The tale of Jammu has the other misfortune. In this chiefly Hindu majority area, there are many grievances, the major one being around the step-motherly treatment to this region by the J&K administration. Always in the policy planning Jammu gets a backseat and Kashmir valley the priority.
Also, emigrating pundits from the valley has been misrepresented and complex issue of ethno-regional-Pakistan intervention issue has been presented as a communal one. The emigration of Pundits, a tragic story, has been used by the RSS combine to the hilt to create a communal atmosphere. In this scenario the discontent in the valley because of reversal of land transfer came in as triggering cause and the dam of discontent burst.
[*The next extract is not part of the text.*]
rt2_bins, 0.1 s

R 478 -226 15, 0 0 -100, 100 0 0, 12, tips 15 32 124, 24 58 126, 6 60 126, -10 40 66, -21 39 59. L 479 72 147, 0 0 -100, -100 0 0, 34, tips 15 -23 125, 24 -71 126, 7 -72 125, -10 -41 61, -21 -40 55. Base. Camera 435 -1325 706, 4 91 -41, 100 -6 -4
This in turn affected the lives of people in the valley.
While it seems the Jammu agitation cuts across the political lines, surely it is the BJP associates who are in the driver's seat and others have meekly surrendered to this agitation.
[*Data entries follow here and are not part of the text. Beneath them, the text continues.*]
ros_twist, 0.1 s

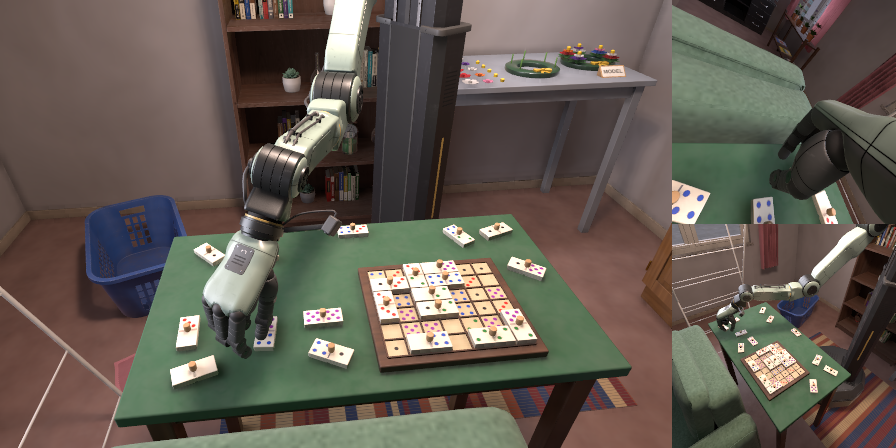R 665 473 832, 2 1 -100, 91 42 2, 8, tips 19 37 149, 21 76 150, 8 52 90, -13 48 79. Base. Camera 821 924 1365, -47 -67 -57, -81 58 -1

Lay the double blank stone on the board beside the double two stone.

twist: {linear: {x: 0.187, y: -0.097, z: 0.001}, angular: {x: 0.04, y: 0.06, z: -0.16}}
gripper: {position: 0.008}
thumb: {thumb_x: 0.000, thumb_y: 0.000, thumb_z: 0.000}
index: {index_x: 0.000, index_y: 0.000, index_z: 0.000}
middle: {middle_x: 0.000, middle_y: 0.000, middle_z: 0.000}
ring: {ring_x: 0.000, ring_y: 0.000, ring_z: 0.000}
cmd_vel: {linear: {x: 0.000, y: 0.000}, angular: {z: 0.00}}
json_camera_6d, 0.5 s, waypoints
The central government is playing its old role of silent spectator, helplessly watching separatists and communalists stoke the fires on both the sides. This is akin to its role in opening the gates of Babri Mosque and playing fiddle when the Mosque was being demolished by RSS and company.
Today many ideologues are arguing that "Azadi" is the solution; some of them are arguing that economically people of the State stand to benefit if the old trade routes to Pakistan are normalised.
In this charged up atmosphere and this strategically located area, is it not overdue the wishes of regions, dialogue between all concerned parties are the guiding reason rather than the legalistic and 'blind nationalist' approaches?
J&K acceded to India, but at the same time one has to realise that right from the beginning the autonomy which was promised in the treaty of accession, was never honoured and the clauses of the treaty were violated with impunity.
New Delhi thus has two political fronts to deal with, one Muslim and one Hindu. Any concessions it might offer to those protesting in Srinagar will provide fodder to the equally noisy protesters in Jammu.
What's more, the Hindu right-wing Bharatiya Janata Party has taken the issue beyond the state of J&K into the rest of India, and seems set to make it an election issue during the general elections expected at the beginning of next year. Because of the protests, the state elections have been put off until next year.
Despite the UN's failure in Kashmir, the presence of United Nations Military Observer Group in India and Pakistan (UNMOGIP) office in Kashmir continues to symbolically affirm the Kashmiri sentiment that their land is not yet another Indian State but an internationally recognized disputed territory and that their cause is a historical and just one.
The words 'United Nations', 'Self-determination' and 'Plebiscite' have become integral to the Kashmiri political lexicon. Though the UN has failed in bringing about a solution to the Kashmir riddle, its past involvement in Kashmir Conflict has undoubtedly provided legitimacy and strength to the separatist argument in Kashmir.
Ironically, on the one hand Kashmiri separatism has drawn strength from the UN resolutions but on the other hand framing the Kashmir conflict as an India-Pakistan (Inter-State) conflict in the UN has prevented international recognition of the Kashmiri nationalist movement as the defining characteristic of the present-day Kashmir conflict.
One would like to hope that all these complexities and grievances of the people of Jammu, the people of Kashmir valley form the basis of peaceful and just solution to the present turmoil in the state.